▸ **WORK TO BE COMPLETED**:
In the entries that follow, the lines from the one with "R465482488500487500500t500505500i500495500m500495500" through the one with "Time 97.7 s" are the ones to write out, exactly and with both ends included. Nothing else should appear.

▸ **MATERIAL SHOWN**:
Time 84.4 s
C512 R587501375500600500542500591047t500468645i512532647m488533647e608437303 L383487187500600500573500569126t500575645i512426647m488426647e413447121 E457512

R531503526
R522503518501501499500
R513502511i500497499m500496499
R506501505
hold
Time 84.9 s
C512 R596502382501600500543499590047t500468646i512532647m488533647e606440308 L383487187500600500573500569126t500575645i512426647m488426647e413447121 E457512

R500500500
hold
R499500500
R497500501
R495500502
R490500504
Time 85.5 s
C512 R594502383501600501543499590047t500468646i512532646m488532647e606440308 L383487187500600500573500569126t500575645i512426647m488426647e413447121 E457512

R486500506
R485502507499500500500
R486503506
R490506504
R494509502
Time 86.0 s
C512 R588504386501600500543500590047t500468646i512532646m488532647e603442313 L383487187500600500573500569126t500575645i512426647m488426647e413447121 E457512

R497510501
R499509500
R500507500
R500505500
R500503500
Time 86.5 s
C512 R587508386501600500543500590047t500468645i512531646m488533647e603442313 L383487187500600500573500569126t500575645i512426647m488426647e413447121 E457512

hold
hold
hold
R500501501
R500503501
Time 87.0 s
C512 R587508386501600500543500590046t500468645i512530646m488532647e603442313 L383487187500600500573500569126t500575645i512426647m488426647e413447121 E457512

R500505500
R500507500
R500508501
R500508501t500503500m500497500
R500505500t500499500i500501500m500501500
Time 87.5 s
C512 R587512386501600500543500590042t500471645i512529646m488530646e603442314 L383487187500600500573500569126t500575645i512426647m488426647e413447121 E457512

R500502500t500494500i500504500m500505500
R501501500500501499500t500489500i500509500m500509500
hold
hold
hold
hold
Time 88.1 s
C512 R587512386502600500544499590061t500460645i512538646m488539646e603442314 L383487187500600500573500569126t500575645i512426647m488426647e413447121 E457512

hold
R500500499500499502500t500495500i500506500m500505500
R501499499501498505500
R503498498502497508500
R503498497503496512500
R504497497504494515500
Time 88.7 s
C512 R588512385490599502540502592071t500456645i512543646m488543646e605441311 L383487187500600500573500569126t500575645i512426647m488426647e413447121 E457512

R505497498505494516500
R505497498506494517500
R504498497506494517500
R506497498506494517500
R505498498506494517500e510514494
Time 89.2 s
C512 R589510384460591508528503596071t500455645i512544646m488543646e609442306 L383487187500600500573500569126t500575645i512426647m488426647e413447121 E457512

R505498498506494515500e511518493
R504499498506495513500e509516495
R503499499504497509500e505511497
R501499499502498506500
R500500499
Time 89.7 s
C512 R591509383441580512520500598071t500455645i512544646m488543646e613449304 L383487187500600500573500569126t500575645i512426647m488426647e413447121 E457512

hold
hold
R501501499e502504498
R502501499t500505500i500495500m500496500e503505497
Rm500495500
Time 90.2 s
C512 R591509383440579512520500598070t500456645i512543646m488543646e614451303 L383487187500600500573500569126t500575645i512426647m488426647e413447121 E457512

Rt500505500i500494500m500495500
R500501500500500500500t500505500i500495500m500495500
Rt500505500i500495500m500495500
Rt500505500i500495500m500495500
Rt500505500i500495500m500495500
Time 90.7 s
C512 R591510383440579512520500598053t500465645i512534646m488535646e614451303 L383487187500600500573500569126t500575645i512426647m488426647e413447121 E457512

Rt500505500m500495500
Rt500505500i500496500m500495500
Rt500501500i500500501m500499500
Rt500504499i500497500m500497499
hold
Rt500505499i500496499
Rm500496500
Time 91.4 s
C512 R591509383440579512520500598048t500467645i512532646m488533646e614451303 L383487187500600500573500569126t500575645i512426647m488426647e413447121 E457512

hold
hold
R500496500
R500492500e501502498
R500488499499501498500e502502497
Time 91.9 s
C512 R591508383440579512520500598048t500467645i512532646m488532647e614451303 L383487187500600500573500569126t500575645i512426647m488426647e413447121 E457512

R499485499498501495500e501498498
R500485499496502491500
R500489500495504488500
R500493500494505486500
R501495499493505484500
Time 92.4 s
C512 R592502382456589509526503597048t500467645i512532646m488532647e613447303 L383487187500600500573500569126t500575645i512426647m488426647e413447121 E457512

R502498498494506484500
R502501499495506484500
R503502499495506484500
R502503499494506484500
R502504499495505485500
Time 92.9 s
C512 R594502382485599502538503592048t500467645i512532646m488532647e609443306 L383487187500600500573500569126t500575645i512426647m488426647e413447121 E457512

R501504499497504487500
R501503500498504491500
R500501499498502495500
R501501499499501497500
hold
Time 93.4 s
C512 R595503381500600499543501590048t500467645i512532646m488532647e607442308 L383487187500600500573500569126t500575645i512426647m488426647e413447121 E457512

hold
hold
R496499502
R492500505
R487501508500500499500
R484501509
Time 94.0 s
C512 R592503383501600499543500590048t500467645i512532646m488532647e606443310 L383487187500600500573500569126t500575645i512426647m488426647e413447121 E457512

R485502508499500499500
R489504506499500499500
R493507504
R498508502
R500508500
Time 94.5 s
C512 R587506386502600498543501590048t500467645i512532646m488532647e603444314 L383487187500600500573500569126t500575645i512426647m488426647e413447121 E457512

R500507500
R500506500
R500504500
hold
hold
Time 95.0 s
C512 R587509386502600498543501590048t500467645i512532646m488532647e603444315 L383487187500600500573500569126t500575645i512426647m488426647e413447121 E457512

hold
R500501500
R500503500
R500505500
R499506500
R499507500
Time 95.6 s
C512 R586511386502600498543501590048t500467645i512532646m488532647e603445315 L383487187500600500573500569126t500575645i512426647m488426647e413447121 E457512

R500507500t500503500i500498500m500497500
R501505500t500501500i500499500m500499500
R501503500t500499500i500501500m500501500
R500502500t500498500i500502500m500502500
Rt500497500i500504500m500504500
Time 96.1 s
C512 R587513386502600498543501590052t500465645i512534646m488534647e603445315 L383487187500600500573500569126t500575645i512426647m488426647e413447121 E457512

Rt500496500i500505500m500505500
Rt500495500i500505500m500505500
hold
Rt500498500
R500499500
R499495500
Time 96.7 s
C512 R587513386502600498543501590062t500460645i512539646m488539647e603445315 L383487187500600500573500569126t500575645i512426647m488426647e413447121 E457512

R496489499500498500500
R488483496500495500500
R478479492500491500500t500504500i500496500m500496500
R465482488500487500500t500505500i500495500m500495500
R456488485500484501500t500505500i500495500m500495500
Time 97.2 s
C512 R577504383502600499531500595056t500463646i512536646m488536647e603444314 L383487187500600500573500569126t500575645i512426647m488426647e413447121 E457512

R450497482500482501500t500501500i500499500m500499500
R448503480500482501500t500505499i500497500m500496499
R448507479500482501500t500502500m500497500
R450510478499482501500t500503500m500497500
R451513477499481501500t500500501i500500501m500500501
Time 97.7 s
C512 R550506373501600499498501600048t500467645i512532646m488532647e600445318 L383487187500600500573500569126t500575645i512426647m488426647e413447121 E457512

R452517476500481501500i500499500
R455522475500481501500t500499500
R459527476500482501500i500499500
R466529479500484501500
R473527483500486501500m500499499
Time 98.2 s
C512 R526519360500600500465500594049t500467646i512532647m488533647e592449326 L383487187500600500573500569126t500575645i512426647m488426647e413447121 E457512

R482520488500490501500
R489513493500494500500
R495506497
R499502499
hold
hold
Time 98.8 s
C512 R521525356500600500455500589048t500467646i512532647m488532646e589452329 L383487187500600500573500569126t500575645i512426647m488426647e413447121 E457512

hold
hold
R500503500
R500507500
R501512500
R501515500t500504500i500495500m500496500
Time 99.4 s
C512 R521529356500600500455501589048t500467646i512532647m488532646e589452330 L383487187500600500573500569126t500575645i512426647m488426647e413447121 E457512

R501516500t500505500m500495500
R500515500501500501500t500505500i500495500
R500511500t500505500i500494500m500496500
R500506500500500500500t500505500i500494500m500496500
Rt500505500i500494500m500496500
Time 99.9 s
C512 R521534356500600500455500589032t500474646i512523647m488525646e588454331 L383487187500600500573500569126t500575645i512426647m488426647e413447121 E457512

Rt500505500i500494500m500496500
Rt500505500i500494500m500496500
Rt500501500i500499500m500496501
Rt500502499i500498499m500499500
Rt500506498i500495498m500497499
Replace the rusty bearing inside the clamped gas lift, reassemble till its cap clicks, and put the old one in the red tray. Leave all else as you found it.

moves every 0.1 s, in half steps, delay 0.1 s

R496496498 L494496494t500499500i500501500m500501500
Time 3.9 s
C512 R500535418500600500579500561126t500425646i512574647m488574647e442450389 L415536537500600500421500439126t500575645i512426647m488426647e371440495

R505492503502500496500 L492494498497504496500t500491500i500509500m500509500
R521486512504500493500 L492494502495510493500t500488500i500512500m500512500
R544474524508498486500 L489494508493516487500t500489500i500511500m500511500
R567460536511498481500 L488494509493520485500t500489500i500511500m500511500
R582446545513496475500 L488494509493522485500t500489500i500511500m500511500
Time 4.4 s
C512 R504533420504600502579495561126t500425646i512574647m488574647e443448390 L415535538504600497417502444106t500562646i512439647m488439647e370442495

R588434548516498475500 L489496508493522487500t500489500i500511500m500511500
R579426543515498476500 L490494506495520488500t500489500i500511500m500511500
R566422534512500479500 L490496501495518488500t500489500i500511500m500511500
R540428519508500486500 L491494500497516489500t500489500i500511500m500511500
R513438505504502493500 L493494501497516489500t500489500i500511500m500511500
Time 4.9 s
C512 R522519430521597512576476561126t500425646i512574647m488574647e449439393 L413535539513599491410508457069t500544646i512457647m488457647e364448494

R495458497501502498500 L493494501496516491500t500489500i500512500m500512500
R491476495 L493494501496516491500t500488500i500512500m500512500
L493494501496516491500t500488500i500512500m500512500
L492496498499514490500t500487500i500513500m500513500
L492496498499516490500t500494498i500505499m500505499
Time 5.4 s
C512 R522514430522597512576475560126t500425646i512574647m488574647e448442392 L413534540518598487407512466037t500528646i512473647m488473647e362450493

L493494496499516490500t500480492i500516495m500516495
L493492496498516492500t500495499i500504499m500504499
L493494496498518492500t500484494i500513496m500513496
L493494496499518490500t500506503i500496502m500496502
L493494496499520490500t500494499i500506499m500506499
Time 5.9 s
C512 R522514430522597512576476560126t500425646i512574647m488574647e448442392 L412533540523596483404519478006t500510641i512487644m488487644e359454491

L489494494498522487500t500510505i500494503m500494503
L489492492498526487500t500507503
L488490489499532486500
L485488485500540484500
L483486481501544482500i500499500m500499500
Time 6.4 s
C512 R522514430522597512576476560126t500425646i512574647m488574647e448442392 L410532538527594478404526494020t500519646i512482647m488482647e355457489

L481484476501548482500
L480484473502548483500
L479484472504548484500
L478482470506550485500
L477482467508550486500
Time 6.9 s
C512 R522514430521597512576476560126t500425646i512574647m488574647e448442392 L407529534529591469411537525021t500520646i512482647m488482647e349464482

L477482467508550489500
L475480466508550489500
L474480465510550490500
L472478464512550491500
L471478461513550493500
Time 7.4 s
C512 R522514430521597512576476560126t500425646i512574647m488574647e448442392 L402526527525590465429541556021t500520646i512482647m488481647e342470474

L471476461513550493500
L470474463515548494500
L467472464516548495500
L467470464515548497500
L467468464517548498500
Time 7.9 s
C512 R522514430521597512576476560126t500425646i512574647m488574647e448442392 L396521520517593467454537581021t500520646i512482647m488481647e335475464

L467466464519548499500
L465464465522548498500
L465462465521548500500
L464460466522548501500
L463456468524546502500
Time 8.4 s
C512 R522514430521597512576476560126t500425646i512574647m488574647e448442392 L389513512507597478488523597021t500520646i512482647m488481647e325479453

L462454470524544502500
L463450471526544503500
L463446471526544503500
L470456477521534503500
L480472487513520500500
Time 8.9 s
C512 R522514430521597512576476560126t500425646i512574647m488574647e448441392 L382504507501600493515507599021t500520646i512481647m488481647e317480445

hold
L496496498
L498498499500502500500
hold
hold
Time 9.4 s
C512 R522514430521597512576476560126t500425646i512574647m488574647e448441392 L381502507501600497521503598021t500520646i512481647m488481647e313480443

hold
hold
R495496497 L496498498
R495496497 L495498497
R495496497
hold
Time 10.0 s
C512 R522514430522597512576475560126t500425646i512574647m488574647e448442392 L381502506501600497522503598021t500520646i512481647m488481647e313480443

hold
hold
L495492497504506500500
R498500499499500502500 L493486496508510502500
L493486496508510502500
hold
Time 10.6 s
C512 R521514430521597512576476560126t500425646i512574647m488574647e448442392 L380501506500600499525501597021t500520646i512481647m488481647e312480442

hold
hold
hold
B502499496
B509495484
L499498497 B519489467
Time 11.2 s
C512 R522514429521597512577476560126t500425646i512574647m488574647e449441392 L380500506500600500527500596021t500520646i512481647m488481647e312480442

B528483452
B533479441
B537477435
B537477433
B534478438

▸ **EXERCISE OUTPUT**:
R465482488500487500500t500505500i500495500m500495500
R456488485500484501500t500505500i500495500m500495500
Time 97.2 s
C512 R577504383502600499531500595056t500463646i512536646m488536647e603444314 L383487187500600500573500569126t500575645i512426647m488426647e413447121 E457512

R450497482500482501500t500501500i500499500m500499500
R448503480500482501500t500505499i500497500m500496499
R448507479500482501500t500502500m500497500
R450510478499482501500t500503500m500497500
R451513477499481501500t500500501i500500501m500500501
Time 97.7 s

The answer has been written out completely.